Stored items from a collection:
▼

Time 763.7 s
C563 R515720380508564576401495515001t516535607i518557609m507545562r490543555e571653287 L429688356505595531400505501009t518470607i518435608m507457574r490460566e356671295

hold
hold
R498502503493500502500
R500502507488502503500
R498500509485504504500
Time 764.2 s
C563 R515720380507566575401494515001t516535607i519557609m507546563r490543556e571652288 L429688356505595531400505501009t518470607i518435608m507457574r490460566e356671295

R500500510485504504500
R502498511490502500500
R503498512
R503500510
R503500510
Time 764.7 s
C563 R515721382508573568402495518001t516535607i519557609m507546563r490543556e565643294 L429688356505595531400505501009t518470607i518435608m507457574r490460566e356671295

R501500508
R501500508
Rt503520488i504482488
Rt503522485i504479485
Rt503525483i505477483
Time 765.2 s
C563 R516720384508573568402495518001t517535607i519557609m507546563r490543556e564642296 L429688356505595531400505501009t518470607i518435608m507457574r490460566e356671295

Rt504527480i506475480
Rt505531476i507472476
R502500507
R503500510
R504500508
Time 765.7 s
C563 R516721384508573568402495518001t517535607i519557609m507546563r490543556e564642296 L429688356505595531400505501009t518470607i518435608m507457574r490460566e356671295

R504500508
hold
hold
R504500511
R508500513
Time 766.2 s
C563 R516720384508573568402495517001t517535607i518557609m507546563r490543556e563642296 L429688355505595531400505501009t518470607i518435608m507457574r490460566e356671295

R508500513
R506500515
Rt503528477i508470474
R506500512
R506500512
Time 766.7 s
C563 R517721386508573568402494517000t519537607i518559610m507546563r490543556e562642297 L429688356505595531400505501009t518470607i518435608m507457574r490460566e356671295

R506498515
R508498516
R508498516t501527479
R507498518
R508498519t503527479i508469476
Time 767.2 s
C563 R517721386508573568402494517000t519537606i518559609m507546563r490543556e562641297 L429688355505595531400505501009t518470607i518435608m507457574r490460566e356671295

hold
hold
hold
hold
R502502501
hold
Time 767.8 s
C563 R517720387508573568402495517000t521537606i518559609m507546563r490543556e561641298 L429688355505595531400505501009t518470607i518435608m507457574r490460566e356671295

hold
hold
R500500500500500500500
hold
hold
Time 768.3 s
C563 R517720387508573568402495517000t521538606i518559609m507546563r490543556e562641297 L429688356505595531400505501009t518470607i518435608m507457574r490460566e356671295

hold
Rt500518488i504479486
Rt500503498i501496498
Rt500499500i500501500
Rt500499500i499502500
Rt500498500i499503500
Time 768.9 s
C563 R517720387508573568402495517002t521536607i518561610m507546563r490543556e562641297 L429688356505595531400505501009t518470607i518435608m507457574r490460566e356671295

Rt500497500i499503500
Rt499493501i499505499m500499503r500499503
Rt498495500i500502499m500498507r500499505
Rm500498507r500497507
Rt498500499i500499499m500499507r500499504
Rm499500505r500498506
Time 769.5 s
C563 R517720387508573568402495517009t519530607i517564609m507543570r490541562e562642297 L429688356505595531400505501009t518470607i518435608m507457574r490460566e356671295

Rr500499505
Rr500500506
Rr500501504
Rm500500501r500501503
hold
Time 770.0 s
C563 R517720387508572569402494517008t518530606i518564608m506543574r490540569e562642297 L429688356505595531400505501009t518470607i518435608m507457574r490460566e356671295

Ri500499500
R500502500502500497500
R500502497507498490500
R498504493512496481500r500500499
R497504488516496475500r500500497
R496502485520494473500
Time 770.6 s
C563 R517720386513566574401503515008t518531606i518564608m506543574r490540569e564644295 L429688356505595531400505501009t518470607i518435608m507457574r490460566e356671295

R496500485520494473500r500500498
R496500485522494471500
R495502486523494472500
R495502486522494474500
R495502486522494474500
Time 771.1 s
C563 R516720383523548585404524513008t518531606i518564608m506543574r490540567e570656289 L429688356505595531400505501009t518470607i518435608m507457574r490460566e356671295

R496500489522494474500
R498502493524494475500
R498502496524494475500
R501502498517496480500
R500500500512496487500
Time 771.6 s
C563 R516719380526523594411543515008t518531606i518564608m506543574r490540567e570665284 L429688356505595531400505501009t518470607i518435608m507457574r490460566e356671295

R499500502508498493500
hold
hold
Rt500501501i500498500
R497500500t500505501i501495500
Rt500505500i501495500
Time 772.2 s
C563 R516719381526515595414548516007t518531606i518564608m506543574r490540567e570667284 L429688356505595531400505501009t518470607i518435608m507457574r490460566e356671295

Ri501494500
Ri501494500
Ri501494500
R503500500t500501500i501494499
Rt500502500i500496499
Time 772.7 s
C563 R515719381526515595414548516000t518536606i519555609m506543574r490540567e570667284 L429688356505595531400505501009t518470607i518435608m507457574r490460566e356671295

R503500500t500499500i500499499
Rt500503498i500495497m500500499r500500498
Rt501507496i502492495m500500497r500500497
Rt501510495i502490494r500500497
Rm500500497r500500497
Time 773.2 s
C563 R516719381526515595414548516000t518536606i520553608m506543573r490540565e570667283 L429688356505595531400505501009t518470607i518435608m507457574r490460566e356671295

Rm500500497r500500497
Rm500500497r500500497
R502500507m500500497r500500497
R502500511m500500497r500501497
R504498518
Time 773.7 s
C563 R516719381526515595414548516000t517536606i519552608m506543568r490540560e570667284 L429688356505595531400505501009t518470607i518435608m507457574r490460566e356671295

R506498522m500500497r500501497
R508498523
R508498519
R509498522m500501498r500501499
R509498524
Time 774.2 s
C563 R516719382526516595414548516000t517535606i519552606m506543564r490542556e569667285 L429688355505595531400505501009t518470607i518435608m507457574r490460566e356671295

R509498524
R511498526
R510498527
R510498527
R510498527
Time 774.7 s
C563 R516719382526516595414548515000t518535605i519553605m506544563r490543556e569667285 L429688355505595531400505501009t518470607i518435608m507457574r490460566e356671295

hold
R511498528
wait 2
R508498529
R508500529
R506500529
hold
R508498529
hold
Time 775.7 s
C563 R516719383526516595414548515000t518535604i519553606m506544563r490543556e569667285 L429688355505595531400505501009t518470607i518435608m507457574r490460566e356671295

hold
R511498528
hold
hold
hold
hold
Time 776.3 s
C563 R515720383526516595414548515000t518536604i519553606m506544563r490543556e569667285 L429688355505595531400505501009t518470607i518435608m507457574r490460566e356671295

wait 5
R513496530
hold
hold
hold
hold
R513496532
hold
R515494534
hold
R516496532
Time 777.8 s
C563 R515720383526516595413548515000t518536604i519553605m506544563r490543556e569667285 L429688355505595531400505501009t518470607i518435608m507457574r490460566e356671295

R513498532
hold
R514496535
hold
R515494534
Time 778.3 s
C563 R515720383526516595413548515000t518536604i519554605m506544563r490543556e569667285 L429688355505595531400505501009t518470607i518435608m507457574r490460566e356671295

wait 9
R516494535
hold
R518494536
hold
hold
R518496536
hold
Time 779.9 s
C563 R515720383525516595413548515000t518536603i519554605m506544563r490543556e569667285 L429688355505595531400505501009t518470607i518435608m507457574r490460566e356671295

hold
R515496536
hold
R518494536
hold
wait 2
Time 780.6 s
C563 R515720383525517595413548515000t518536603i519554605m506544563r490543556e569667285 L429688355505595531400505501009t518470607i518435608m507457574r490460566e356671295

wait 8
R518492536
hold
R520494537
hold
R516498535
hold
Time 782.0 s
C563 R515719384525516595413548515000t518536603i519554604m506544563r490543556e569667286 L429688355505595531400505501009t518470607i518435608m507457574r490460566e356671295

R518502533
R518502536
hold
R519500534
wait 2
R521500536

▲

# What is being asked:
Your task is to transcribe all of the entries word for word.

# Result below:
Time 763.7 s
C563 R515720380508564576401495515001t516535607i518557609m507545562r490543555e571653287 L429688356505595531400505501009t518470607i518435608m507457574r490460566e356671295

hold
hold
R498502503493500502500
R500502507488502503500
R498500509485504504500
Time 764.2 s
C563 R515720380507566575401494515001t516535607i519557609m507546563r490543556e571652288 L429688356505595531400505501009t518470607i518435608m507457574r490460566e356671295

R500500510485504504500
R502498511490502500500
R503498512
R503500510
R503500510
Time 764.7 s
C563 R515721382508573568402495518001t516535607i519557609m507546563r490543556e565643294 L429688356505595531400505501009t518470607i518435608m507457574r490460566e356671295

R501500508
R501500508
Rt503520488i504482488
Rt503522485i504479485
Rt503525483i505477483
Time 765.2 s
C563 R516720384508573568402495518001t517535607i519557609m507546563r490543556e564642296 L429688356505595531400505501009t518470607i518435608m507457574r490460566e356671295

Rt504527480i506475480
Rt505531476i507472476
R502500507
R503500510
R504500508
Time 765.7 s
C563 R516721384508573568402495518001t517535607i519557609m507546563r490543556e564642296 L429688356505595531400505501009t518470607i518435608m507457574r490460566e356671295

R504500508
hold
hold
R504500511
R508500513
Time 766.2 s
C563 R516720384508573568402495517001t517535607i518557609m507546563r490543556e563642296 L429688355505595531400505501009t518470607i518435608m507457574r490460566e356671295

R508500513
R506500515
Rt503528477i508470474
R506500512
R506500512
Time 766.7 s
C563 R517721386508573568402494517000t519537607i518559610m507546563r490543556e562642297 L429688356505595531400505501009t518470607i518435608m507457574r490460566e356671295

R506498515
R508498516
R508498516t501527479
R507498518
R508498519t503527479i508469476
Time 767.2 s
C563 R517721386508573568402494517000t519537606i518559609m507546563r490543556e562641297 L429688355505595531400505501009t518470607i518435608m507457574r490460566e356671295

hold
hold
hold
hold
R502502501
hold
Time 767.8 s
C563 R517720387508573568402495517000t521537606i518559609m507546563r490543556e561641298 L429688355505595531400505501009t518470607i518435608m507457574r490460566e356671295

hold
hold
R500500500500500500500
hold
hold
Time 768.3 s
C563 R517720387508573568402495517000t521538606i518559609m507546563r490543556e562641297 L429688356505595531400505501009t518470607i518435608m507457574r490460566e356671295

hold
Rt500518488i504479486
Rt500503498i501496498
Rt500499500i500501500
Rt500499500i499502500
Rt500498500i499503500
Time 768.9 s
C563 R517720387508573568402495517002t521536607i518561610m507546563r490543556e562641297 L429688356505595531400505501009t518470607i518435608m507457574r490460566e356671295

Rt500497500i499503500
Rt499493501i499505499m500499503r500499503
Rt498495500i500502499m500498507r500499505
Rm500498507r500497507
Rt498500499i500499499m500499507r500499504
Rm499500505r500498506
Time 769.5 s
C563 R517720387508573568402495517009t519530607i517564609m507543570r490541562e562642297 L429688356505595531400505501009t518470607i518435608m507457574r490460566e356671295

Rr500499505
Rr500500506
Rr500501504
Rm500500501r500501503
hold
Time 770.0 s
C563 R517720387508572569402494517008t518530606i518564608m506543574r490540569e562642297 L429688356505595531400505501009t518470607i518435608m507457574r490460566e356671295

Ri500499500
R500502500502500497500
R500502497507498490500
R498504493512496481500r500500499
R497504488516496475500r500500497
R496502485520494473500
Time 770.6 s
C563 R517720386513566574401503515008t518531606i518564608m506543574r490540569e564644295 L429688356505595531400505501009t518470607i518435608m507457574r490460566e356671295

R496500485520494473500r500500498
R496500485522494471500
R495502486523494472500
R495502486522494474500
R495502486522494474500
Time 771.1 s
C563 R516720383523548585404524513008t518531606i518564608m506543574r490540567e570656289 L429688356505595531400505501009t518470607i518435608m507457574r490460566e356671295

R496500489522494474500
R498502493524494475500
R498502496524494475500
R501502498517496480500
R500500500512496487500
Time 771.6 s
C563 R516719380526523594411543515008t518531606i518564608m506543574r490540567e570665284 L429688356505595531400505501009t518470607i518435608m507457574r490460566e356671295

R499500502508498493500
hold
hold
Rt500501501i500498500
R497500500t500505501i501495500
Rt500505500i501495500
Time 772.2 s
C563 R516719381526515595414548516007t518531606i518564608m506543574r490540567e570667284 L429688356505595531400505501009t518470607i518435608m507457574r490460566e356671295

Ri501494500
Ri501494500
Ri501494500
R503500500t500501500i501494499
Rt500502500i500496499
Time 772.7 s
C563 R515719381526515595414548516000t518536606i519555609m506543574r490540567e570667284 L429688356505595531400505501009t518470607i518435608m507457574r490460566e356671295

R503500500t500499500i500499499
Rt500503498i500495497m500500499r500500498
Rt501507496i502492495m500500497r500500497
Rt501510495i502490494r500500497
Rm500500497r500500497
Time 773.2 s
C563 R516719381526515595414548516000t518536606i520553608m506543573r490540565e570667283 L429688356505595531400505501009t518470607i518435608m507457574r490460566e356671295

Rm500500497r500500497
Rm500500497r500500497
R502500507m500500497r500500497
R502500511m500500497r500501497
R504498518
Time 773.7 s
C563 R516719381526515595414548516000t517536606i519552608m506543568r490540560e570667284 L429688356505595531400505501009t518470607i518435608m507457574r490460566e356671295

R506498522m500500497r500501497
R508498523
R508498519
R509498522m500501498r500501499
R509498524
Time 774.2 s
C563 R516719382526516595414548516000t517535606i519552606m506543564r490542556e569667285 L429688355505595531400505501009t518470607i518435608m507457574r490460566e356671295

R509498524
R511498526
R510498527
R510498527
R510498527
Time 774.7 s
C563 R516719382526516595414548515000t518535605i519553605m506544563r490543556e569667285 L429688355505595531400505501009t518470607i518435608m507457574r490460566e356671295

hold
R511498528
wait 2
R508498529
R508500529
R506500529
hold
R508498529
hold
Time 775.7 s
C563 R516719383526516595414548515000t518535604i519553606m506544563r490543556e569667285 L429688355505595531400505501009t518470607i518435608m507457574r490460566e356671295

hold
R511498528
hold
hold
hold
hold
Time 776.3 s
C563 R515720383526516595414548515000t518536604i519553606m506544563r490543556e569667285 L429688355505595531400505501009t518470607i518435608m507457574r490460566e356671295

wait 5
R513496530
hold
hold
hold
hold
R513496532
hold
R515494534
hold
R516496532
Time 777.8 s
C563 R515720383526516595413548515000t518536604i519553605m506544563r490543556e569667285 L429688355505595531400505501009t518470607i518435608m507457574r490460566e356671295

R513498532
hold
R514496535
hold
R515494534
Time 778.3 s
C563 R515720383526516595413548515000t518536604i519554605m506544563r490543556e569667285 L429688355505595531400505501009t518470607i518435608m507457574r490460566e356671295

wait 9
R516494535
hold
R518494536
hold
hold
R518496536
hold
Time 779.9 s
C563 R515720383525516595413548515000t518536603i519554605m506544563r490543556e569667285 L429688355505595531400505501009t518470607i518435608m507457574r490460566e356671295

hold
R515496536
hold
R518494536
hold
wait 2
Time 780.6 s
C563 R515720383525517595413548515000t518536603i519554605m506544563r490543556e569667285 L429688355505595531400505501009t518470607i518435608m507457574r490460566e356671295

wait 8
R518492536
hold
R520494537
hold
R516498535
hold
Time 782.0 s
C563 R515719384525516595413548515000t518536603i519554604m506544563r490543556e569667286 L429688355505595531400505501009t518470607i518435608m507457574r490460566e356671295

R518502533
R518502536
hold
R519500534
wait 2
R521500536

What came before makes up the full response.